3. The Geographical Resentment Quotient. What happens when both teams left are blood rivals? It’s happened before, like when the Celtics lost to the hated 1981-82 Philadelphia 76ers. And what we did then was fall back on this criterion. The legendary “Beat! L! A!” chant was born out of an institutional hatred of West Coast basketball, with it’s soft, smiley-faced, showtimey style of play and its loathsome, phony, glamorpuss celebrity fans. The Eastern Conference’s style was brutal and punishing. All flying elbows and blood on the front of Larry Bird’s shirt. Rooting for the Sixers was an easy call because they’d earned our respect.
4. The General Insufferability Index.

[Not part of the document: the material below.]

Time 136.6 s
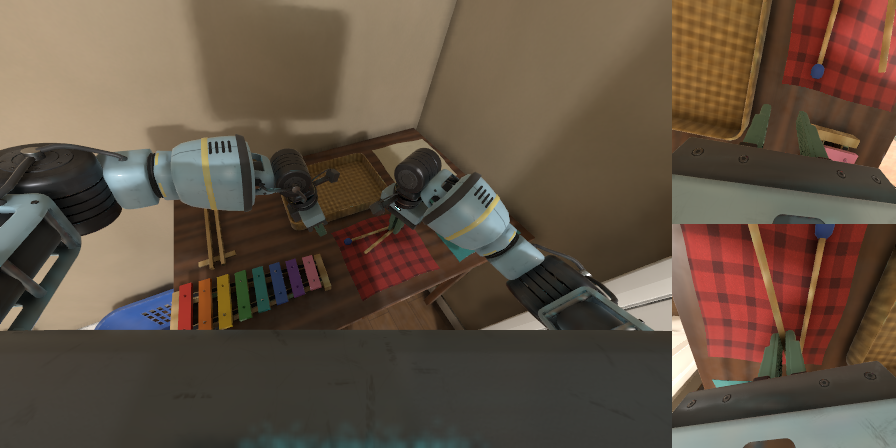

As I said here back in December, the Jets aren’t the Patriots’ rivals any more than the Globetrotters have a rivalry with the Washington Generals. Now that they’ve actually won a significant game, their status might change next year. But for this year, the G.I.I. is where they were impossible to pull for, Shaughnessy’s argument notwithstanding. This was as obnoxious and unlikeable as an army of orcs. If I rooted for them against anyone, I’d need a Silkwood shower afterwards.

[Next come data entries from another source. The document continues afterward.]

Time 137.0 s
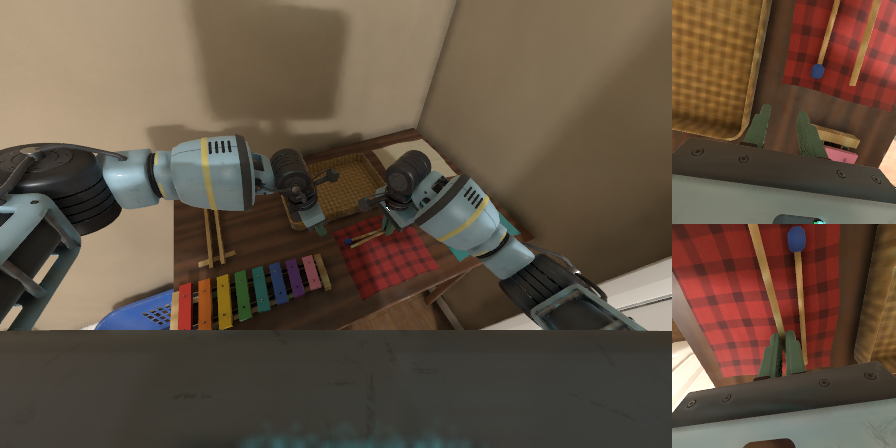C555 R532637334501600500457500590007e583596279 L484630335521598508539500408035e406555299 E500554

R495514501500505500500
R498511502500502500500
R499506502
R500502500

5. The Superstar Human Interest-to-Villainy Ratio. All of the above being equal, we get down to the individual stories. As in, “Whom would you be happier to see win a ring?” Some guys are hard not to root for. A great rags-to-riches story like Kurt Warner, say. Or a goofy, charismatic fresh face like Tim Lincecum last year. The flip side of that is we always prefer to root against rapists, serial baby-daddies, creepy foot fetishists, dog killers or A-Rod. We’re funny like that.
6. The Fanbase Jackassishness Level. Sometimes it’s possible to root against an otherwise non-offensive team just because their fans are so despicable. By example, anyone who was at Super Bowl XXXIX will tell you that Philadelphia Eagles fans ran through the pleasant city of Jacksonville like Barbarians in a “What’s in your wallet?” commercial. If they were in this Super Bowl, even with the non-dog-killing Kevin Kolb at quarterback, hoping to disappoint that gang of lowlifes would be reason enough to root against them.

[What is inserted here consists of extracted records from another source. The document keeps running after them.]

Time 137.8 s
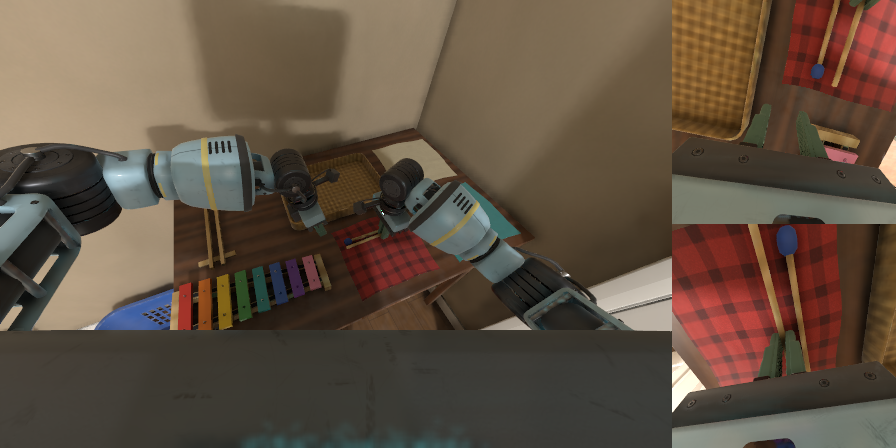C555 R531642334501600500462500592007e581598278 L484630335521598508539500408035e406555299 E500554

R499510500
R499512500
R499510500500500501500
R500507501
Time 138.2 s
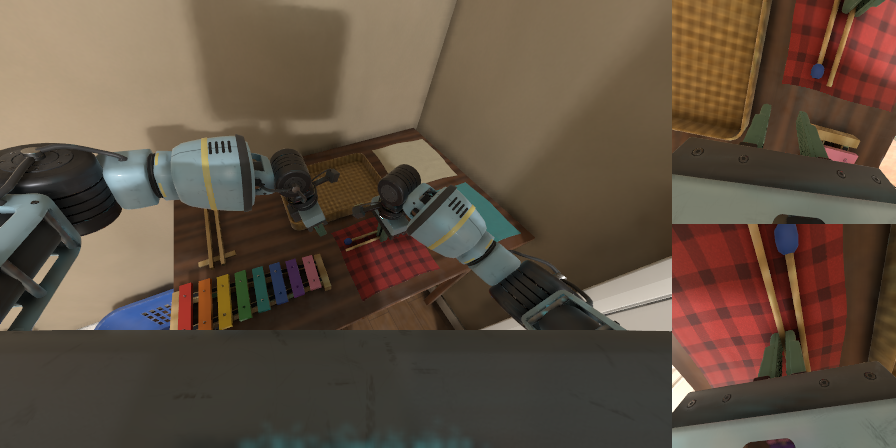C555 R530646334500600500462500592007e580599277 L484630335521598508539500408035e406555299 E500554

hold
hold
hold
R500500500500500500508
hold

7. The Cinderella Element. Everyone likes a fairy tale to some degree. If by some miracle the Kansas City Royals win the American League pennant next year, we’ll all be pulling for them. We may be Massholes, but we’re still human.
8. The Franchise Tradition Consideration. This is really getting into minutiae here, but if the first seven factors haven’t given you a rooting interest, your average Bostonian will pull for an old school team every time. Which is why most puckheads were glad to see an Original Six team like the Blackhawks win the Stanley Cup last year, as opposed to one of those dozen or so NHL teams who first appeared in “Slap Shot.”
9. The Success Fatigue Aspect. Simply put, this factors in how sick you are of seeing a particular team win. And it’s why everyone west of Great Barrington hates the Patriots.
10. The City Hateability Ranking. I’ve rated every professional sports city in America based on how much we as a region hate them. From New York and Los Angeles at the top to Oklahoma City at the bottom. Space doesn’t permit me to show you the whole list, but trust me, it’s incredible.
This is how Boston decides whom to root for. Maybe the process isn’t as formal and thought out as this, but essentially this is how it’s done. What we don’t do is sit there and say that we want some team and fanbase we hate to win championships just to give the local teams some “motivation” we demand of them already.
As a footnote using this formula for Super Bowl XLV, New Englanders will be leaning toward the team that isn’t a rival, won’t make the Pats look bad by winning, has a long tradition and hasn’t won in a while. And failing that, we’ll just go with the team whose quarterback doesn’t rape drunk girls in bars. Go Green Bay.